Hide code cell source
fig, ax = plt.subplots(dpi=300, figsize=(10, 6))

cntry = ['CHN']
ax = draw_interp_plots(gdppc[cntry].loc[1600:2000],
    'International $\'s','Year',
    color_mapping, code_to_name, 2, True, ax)

ylim = ax.get_ylim()[1]

events = [
Event((1655, 1684), ylim + ylim*0.06, 
      'Closed-door Policy\n(1655-1684)', 
      'tab:orange', 1),
Event((1760, 1840), ylim + ylim*0.06, 
      'Industrial Revolution\n(1760-1840)', 
      'grey', 1),
Event((1839, 1842), ylim + ylim*0.2, 
      'First Opium War\n(1839–1842)', 
      'tab:red', 1.07),
Event((1861, 1895), ylim + ylim*0.4, 
      'Self-Strengthening Movement\n(1861–1895)', 
      'tab:blue', 1.14),
Event((1939, 1945), ylim + ylim*0.06, 
      'WW 2\n(1939-1945)', 
      'tab:red', 1),
Event((1948, 1950), ylim + ylim*0.23, 
      'Founding of PRC\n(1949)', 
      color_mapping['CHN'], 1.08),
Event((1958, 1962), ylim + ylim*0.5, 
      'Great Leap Forward\n(1958-1962)', 
      'tab:orange', 1.18),
Event((1978, 1979), ylim + ylim*0.7, 
      'Reform and Opening-up\n(1978-1979)', 
      'tab:blue', 1.24)

# Draw events
draw_events(events, ax)

Fig. 2.4 GDP per Capita, 1500-2000 (China)#

We can also look at the United States (USA) and United Kingdom (GBR) in more detail

In the following graph, please watch for

  • impact of trade policy (Navigation Act).

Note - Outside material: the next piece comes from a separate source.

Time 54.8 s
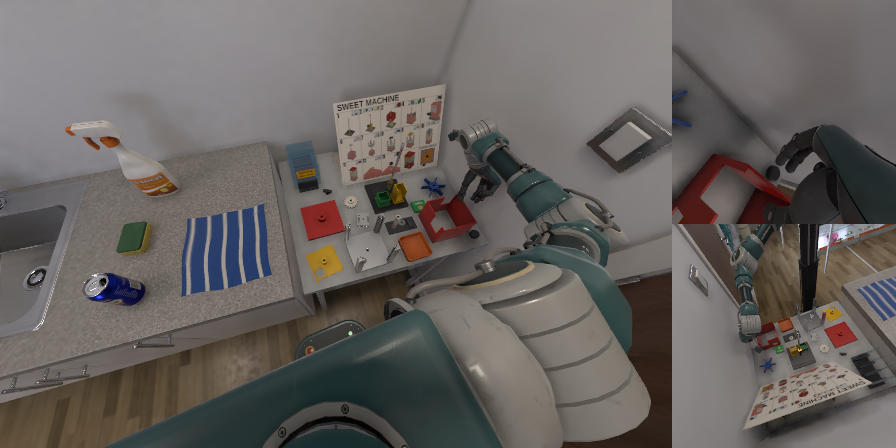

  • productivity changes brought by the industrial revolution.

  • how the US gradually approaches and then surpasses the UK, setting the stage for the ‘‘American Century’’.

  • the often unanticipated consequences of wars.

  • interruptions and scars left by business cycle recessions and depressions.

Hide code cell source
fig, ax = plt.subplots(dpi=300, figsize=(10, 6))

cntry = ['GBR', 'USA']
ax = draw_interp_plots(gdppc[cntry].loc[1500:2000],
    'International $\'s','Year',
    color_mapping, code_to_name, 2, True, ax)

ylim = ax.get_ylim()[1]

# Create a list of data points=
events = [
    Event((1651, 1651), ylim + ylim*0.15, 
          'Navigation Act (UK)\n(1651)', 
          'tab:orange', 1),
    Event((1765, 1791), ylim + ylim*0.15, 
          'American Revolution\n(1765-1791)',
          color_mapping['USA'], 1),
    Event((1760, 1840), ylim + ylim*0.6, 
          'Industrial Revolution\n(1760-1840)', 
          'grey', 1.08),
    Event((1848, 1850), ylim + ylim*1.1, 
          'Repeal of Navigation Act (UK)\n(1849)', 
          'tab:blue', 1.14),
    Event((1861, 1865), ylim + ylim*1.8, 
          'American Civil War\n(1861-1865)', 
          color_mapping['USA'], 1.21),
    Event((1914, 1918), ylim + ylim*0.15, 
          'WW 1\n(1914-1918)', 
          'tab:red', 1),
    Event((1929, 1939), ylim + ylim*0.6, 
          'the Great Depression\n(1929–1939)', 
          'grey', 1.08),
    Event((1939, 1945), ylim + ylim*1.1, 
          'WW 2\n(1939-1945)', 
          'tab:red', 1.14)

# Draw events
draw_events(events, ax)

Fig. 2.5 GDP per Capita, 1500-2000 (UK and US)#

2.4. The industrialized world#

Now we’ll construct some graphs of interest to geopolitical historians like Adam Tooze.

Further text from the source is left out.